Ami Manning: Proposition 1 and Measure 1 do nothing to address the housing crisis
By Ami Manning
I grew up in poverty and housing insecurity. My family lost our home in a fire when I was 12, and as an adult I have worked with people experiencing homelessness, mental illness and family violence crises for more than 20 years. Here’s what I know: Criminalizing poverty and homelessness do not reduce homelessness and do nothing to address the housing crisis in Spokane.
This election has high stakes for our community. Measure 1, a sales tax for criminal justice purposes (primarily building a jail), and Property 1, an anti-camping ban, center advertising efforts on making Spokane safer. The underlying outcome, however, is less about safety and more about a strategy to house people who are homeless by way of arresting them for having no place to live and ensuring there is enough jail space to keep them there. Jail is not an effective housing plan. It is the most expensive, traumatizing, and ineffective approach to housing and safety.
Compare the housing costs per night:
• Jail, $134 (local costs in 2021)
• Shelter with services, $71 (national average in 2015 for a single person)
• Transitional housing, $76 (national average in 2015 for a single person)
• Permanent supportive housing, $89 (national average in 2015 for a single room. Supportive Housing offers ongoing programming for those who need it in order to live in stability.)
• Section 8 voucher payment for a one bedroom, $33 (from Spokane Housing Authority)
It’s clear that more jail cells is the wrong choice.
On your ballot:
Proposition 1, a camping ban that purports to protect children. It pushes our houseless neighbors away from services and into camping in neighborhoods. It does not reduce homelessness. It criminalizes people for existing without housing.
Measure 1, a $1.7 billion blank check to build a new jail without a plan. The information we have been given implies all the services that this measure could do, but lacks any commitment to do them.

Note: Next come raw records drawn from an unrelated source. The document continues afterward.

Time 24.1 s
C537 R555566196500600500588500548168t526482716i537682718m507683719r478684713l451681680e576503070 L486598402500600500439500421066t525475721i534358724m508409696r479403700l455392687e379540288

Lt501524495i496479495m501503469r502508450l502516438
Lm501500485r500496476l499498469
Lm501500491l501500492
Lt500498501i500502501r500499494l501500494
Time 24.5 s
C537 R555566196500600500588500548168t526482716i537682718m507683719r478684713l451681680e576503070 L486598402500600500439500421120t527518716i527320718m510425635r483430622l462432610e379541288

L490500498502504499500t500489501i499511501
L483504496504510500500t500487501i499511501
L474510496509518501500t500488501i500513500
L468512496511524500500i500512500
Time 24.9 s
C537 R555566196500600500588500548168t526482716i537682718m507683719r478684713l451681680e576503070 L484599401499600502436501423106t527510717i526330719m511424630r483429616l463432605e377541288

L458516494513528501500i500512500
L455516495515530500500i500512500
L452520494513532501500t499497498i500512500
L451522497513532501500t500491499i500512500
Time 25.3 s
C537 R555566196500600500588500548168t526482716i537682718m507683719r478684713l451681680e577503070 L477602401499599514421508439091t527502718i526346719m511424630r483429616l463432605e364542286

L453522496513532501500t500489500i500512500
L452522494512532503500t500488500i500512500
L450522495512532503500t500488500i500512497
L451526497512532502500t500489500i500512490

Vote no on Proposition 1. Vote no on Measure 1.
These ballot issues do not address the housing needs of Spokane. The vacancy rate in our city over the past nine years has been under 3%. We have been featured in the New York Times in an article entitled “The next affordable city is already too expensive.” Our rents have risen 85% from 2014. HUD has a one-bedroom fair market rent in 2014 as $546 and next year’s will be listed as $1,012. According to the Spokane Home Builder’s Association, we are not keeping up with the supply. Spokane is falling behind in building housing by thousands of units a year, while the rhetoric is saying that people are refusing to go into shelter. The truth is our shelter system and our housing availability do not have enough beds to serve those who are homeless.

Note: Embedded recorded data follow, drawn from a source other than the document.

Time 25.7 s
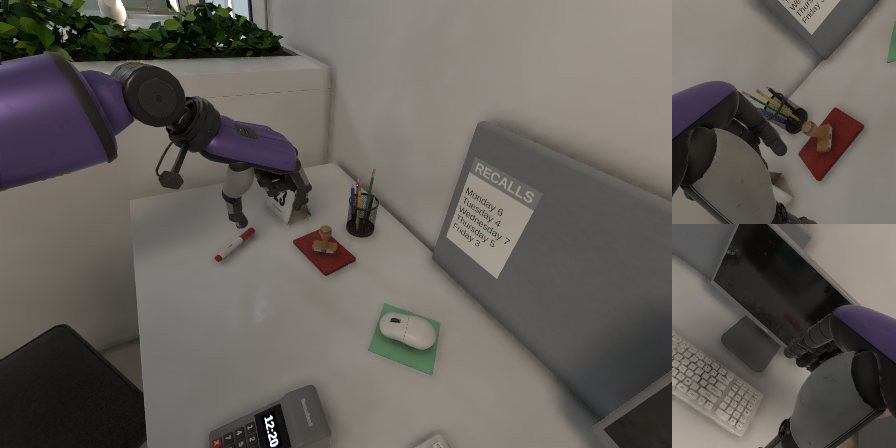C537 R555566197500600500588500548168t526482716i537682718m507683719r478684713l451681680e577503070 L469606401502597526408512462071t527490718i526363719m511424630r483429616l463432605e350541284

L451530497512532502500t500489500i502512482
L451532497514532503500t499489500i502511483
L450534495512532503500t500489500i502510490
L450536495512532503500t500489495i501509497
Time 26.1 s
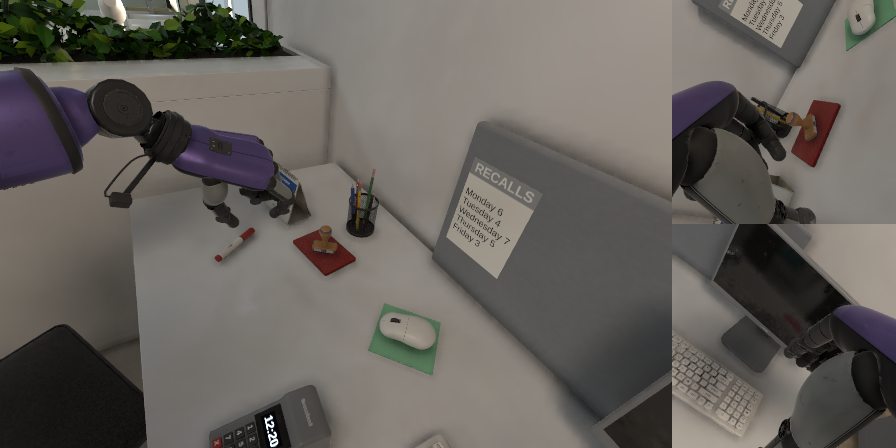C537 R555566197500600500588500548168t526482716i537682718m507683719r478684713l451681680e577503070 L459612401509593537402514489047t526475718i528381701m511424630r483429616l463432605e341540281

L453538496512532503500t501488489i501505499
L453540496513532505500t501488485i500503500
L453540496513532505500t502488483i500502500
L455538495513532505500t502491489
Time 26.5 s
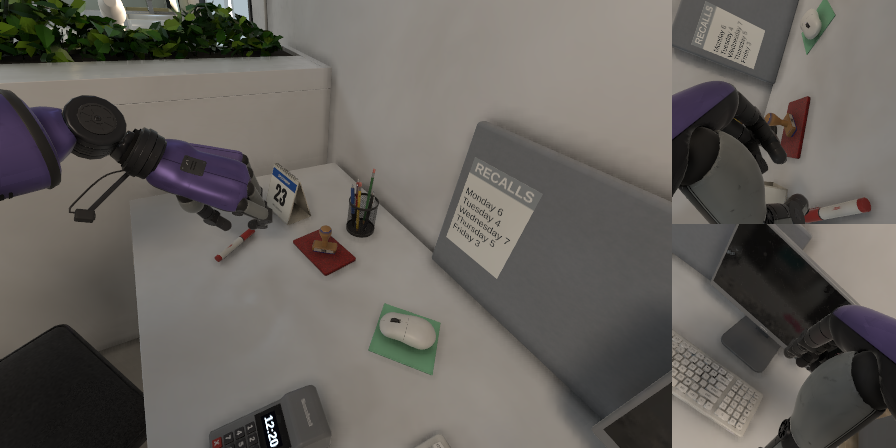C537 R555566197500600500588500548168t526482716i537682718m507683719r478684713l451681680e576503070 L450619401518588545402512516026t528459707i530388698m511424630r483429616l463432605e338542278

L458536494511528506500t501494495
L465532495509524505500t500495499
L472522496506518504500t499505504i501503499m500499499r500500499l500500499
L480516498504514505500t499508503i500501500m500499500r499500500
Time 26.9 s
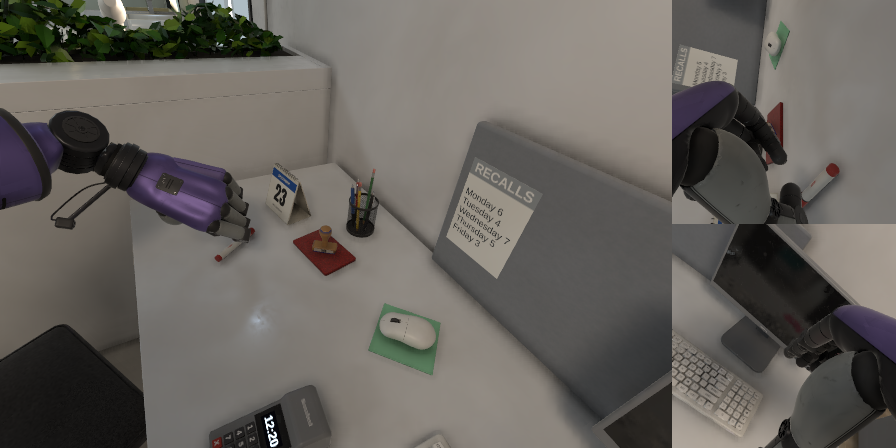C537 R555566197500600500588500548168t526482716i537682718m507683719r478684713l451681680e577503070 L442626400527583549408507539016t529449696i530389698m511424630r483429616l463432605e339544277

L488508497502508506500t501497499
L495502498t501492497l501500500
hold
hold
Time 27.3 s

In my years working with people in crisis, I witnessed the reality that people can experience stability and growth. This begins with housing. After the fire, my family found housing and put our lives back together because of community support. It was because our community wrapped their arms around us that my family was able to quickly find and obtain housing. This was also possible because housing was available. Housing is becoming less available, and affordable housing is increasingly rare.
On Oct. 27, on the Shelter Me Spokane app, there were 75 beds. The Point in Time Count (an annual count of the houseless in our community conducted in January) indicates 3,000 people need shelter. Mental health and substance use treatment programs are overwhelmingly full and inaccessible.
We need housing, not jail. We need adequate mental health and substance use treatment. We need to address our city’s unaffordability crisis. Let’s work together in our community to address our growing city’s needs.
Ami Manning has worked in housing and homeless services for the past 22 years, currently at the ROW project at Spokane Low Income Housing Consortium. She serves on the Governor’s Affordable Housing Advisory Board and volunteers with the Spokane Alliance’s Housing Equity Action Research Team. She lives in West Central with her family.